We can fix it — the recalibration payoff
A per-model isotonic mapping (5-fold cross-validated) measurably cuts each model's ECE. Open any row to see its before→after. That mapping is the bias-corrector the AEQUARA SDK applies in production.
What v1 is — and isn't.
- A benchmark, not the last word. Current-flagship models, two substrates, a full multi-axis suite with CIs. Next: generational version-vs-version comparison, sycophancy & abstention axes, more sizes and live questions.
- Temporal-leakage caveat. The forecasting events resolved before current cutoffs. Mitigated because the signal is in calibration, not accuracy; a clean test wants post-cutoff questions.
- This scores AI models, not humans. It validates AEQUARA's trust-scoring on the population we've fully measured. The human cross-domain trust layer is a separate, running experiment.
- Two arms run a different regime. Perplexity Sonar is web-grounded (it can retrieve), and Qwen3-Coder is a local code model on CPU — both flagged in the table; read them in that light, not head-to-head with the frontier. Selective-risk (AURC) is a confidence-threshold proxy, not true abstention.
Generated by ai-genome/trust_index.py over two committed elicitation files — calibration_pairs.csv (knowledge / MMLU, 5,724 pairs) and forecasting_pairs.csv (resolved events / Autocast, 7,447 pairs). Bootstrap CIs use a fixed seed (20260606, B=600).
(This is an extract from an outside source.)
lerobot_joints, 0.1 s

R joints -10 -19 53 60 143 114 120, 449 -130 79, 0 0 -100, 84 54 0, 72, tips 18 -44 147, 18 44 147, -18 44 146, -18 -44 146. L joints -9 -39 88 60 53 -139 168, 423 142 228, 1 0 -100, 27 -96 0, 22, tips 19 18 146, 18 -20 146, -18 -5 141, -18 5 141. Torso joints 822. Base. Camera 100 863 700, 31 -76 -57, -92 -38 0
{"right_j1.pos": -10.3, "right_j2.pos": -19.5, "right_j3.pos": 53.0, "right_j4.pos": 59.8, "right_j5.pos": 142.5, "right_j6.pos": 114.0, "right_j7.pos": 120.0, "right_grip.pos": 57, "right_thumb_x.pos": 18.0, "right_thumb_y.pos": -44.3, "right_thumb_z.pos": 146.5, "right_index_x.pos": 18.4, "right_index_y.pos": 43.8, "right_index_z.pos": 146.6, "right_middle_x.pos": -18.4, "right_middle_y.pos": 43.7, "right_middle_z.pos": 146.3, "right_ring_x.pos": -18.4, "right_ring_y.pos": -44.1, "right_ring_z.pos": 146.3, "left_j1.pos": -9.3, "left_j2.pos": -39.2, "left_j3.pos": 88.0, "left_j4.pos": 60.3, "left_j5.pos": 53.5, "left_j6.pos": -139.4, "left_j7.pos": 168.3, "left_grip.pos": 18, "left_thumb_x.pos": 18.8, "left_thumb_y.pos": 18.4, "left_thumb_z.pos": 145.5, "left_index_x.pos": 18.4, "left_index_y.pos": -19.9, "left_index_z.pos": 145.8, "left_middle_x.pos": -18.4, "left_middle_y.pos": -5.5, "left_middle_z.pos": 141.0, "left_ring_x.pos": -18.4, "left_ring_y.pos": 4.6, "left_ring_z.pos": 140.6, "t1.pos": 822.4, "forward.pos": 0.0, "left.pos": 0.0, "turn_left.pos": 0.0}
The machine-readable artifact behind this page is calibration-index.json; the full method, ranking taxonomy, cross-domain correlations, and human-crowd baseline are in the research write-up.
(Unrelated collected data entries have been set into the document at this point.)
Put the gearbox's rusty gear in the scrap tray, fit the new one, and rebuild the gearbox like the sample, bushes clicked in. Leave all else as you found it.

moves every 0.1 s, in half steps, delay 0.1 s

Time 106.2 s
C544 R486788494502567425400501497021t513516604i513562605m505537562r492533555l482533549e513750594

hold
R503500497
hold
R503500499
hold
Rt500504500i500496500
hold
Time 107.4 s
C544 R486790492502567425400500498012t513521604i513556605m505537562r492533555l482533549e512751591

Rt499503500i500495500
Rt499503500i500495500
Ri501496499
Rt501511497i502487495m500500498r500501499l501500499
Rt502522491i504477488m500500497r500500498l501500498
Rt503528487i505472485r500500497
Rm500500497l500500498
This leaderboard is built to be bit-for-bit reproducible. Major leaderboards cannot be recomputed from published source — Chatbot Arena (private vote logs), the HF Open LLM Leaderboard (closed eval queue), HELM (non-pinned harness). Ours can: same data + same seed → same SHA-256, exactly — verified end-to-end on our side, with the public repro kit (input CSVs + harness) staged for release. One command verifies it:
$ python verify_reproducibility.py [PASS] input integrity calibration_pairs.csv [PASS] input integrity forecasting_pairs.csv [PASS] output reproducibility trust_index.json VERDICT: [PASS] FULLY_REPRODUCED
pinned SHA-256 (v1.2, 2026-06-10) — calibration_pairs.csv 1704e7d7…1d95a3f · forecasting_pairs.csv 697e7f09…c518c03 · trust_index.json 63c1e842…991db39
Get each index update.
One email per release — new models, re-ranks, and the pinned checksums. No upsell, no list resale.
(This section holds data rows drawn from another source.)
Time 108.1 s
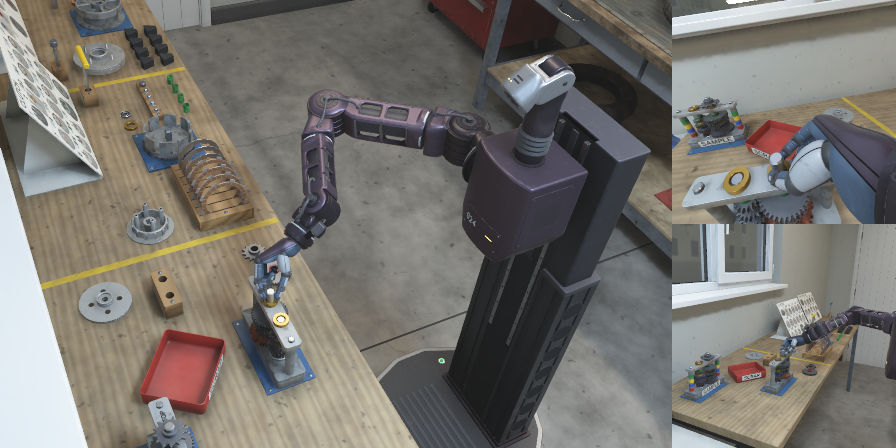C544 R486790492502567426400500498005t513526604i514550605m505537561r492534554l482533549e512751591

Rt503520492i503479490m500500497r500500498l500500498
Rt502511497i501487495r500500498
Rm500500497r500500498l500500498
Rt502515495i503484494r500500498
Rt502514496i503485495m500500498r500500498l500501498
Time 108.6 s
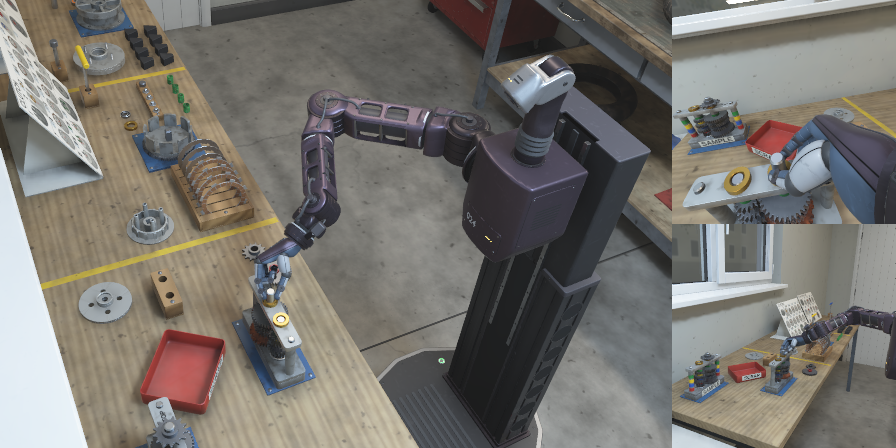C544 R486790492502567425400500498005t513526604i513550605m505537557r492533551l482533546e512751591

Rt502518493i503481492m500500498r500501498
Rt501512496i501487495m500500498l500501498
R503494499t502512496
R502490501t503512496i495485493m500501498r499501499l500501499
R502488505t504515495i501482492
This is the measured substrate behind the model panel you see on every verdict. Where the per-tool Track Record awaits the production verdict pipeline (and says so), the Model Calibration Index is real today — because measuring model calibration needs no user data and no external gate. When AEQUARA's confidence scores claim to be "calibrated, not theatrical," this is the proof.